Machine Learning Models: Trees

Content for Thursday, October 30, 2025

In the previous set of lectures, we thought about explanation of spatial patterns through a fairly simple lens. Namely, that the best explanation for variation in values is a function of distance. As such, the best prediction of new values take into account the measurement and some function of distance. In deterministic methods, we assume that the measurements we have should simpley be smoothed based on distance. In probabilistic methods, we allow for the idea that the underlying mean of the process is unknown (and can vary) and then exploit spatial covariance to more meaningfully account for relationship between distance and the mean of the process (allowing for potential second-order effects). It is often the case, however, that we want to know more about this unknown mean value (which factors are most important, how do they affect the process, etc). This might be because we are interested in inference about those factors more than we care about complete predictions.
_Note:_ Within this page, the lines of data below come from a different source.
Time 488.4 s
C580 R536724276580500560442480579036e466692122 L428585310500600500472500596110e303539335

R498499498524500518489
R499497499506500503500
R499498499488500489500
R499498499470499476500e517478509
In this case, me might use statistical-learning models to take advantage of the data we have in a way that is computationally efficient. We’ll talk about some of the simpler methods for doing that today: tree based methods.

Resources

Random forests for Classification in Ecology by (Cutler et al. 2007) provides an introduction to the utility of Random Forests for ecologists.
Statistical modeling of spatial data in (Pebesma and Bivand 2023) gives a nice overview of the different goals for spatial statistical modeling and considerations one should be aware of when trying to draw inference from these types of analyses.
An Introduction to Statistical Learning by (James et al. 2021) is a comprehensive introduction to a number of statistical learning techniques with examples in R. Although these examples are not necessarily spatial, the chapters provide a lot of the background necessary for understanding what the models are doing.
Spatial machine learning with R: caret, tidymodels, and mlr3 by Jakub Nowosad provides a useful introduction to fitting Random Forests under 3 different modeling paradigms. The caret package has been around for a long time and is a “go to” for lots of machine learning methods. The other two are newer and have quite a few more methods, but have been less integrated into the existing spatial modeling paradigms.

Objectives

By the end of today you should be able to:

Differentiate supervised from unsupervised classification
Recognize the linkage between statistical learning models and interpolation
Define the key elements of tree-based classifiers
Articulate the differences in statistical learning for spatial data

View all slides in new window Download PDF of all slides

References

Cutler, D. R., T. C. Edwards Jr., K. H. Beard, A. Cutler, K. T. Hess, J. Gibson, and J. J. Lawler. 2007. RANDOM FORESTS FOR CLASSIFICATION IN ECOLOGY. Ecology 88:2783–2792.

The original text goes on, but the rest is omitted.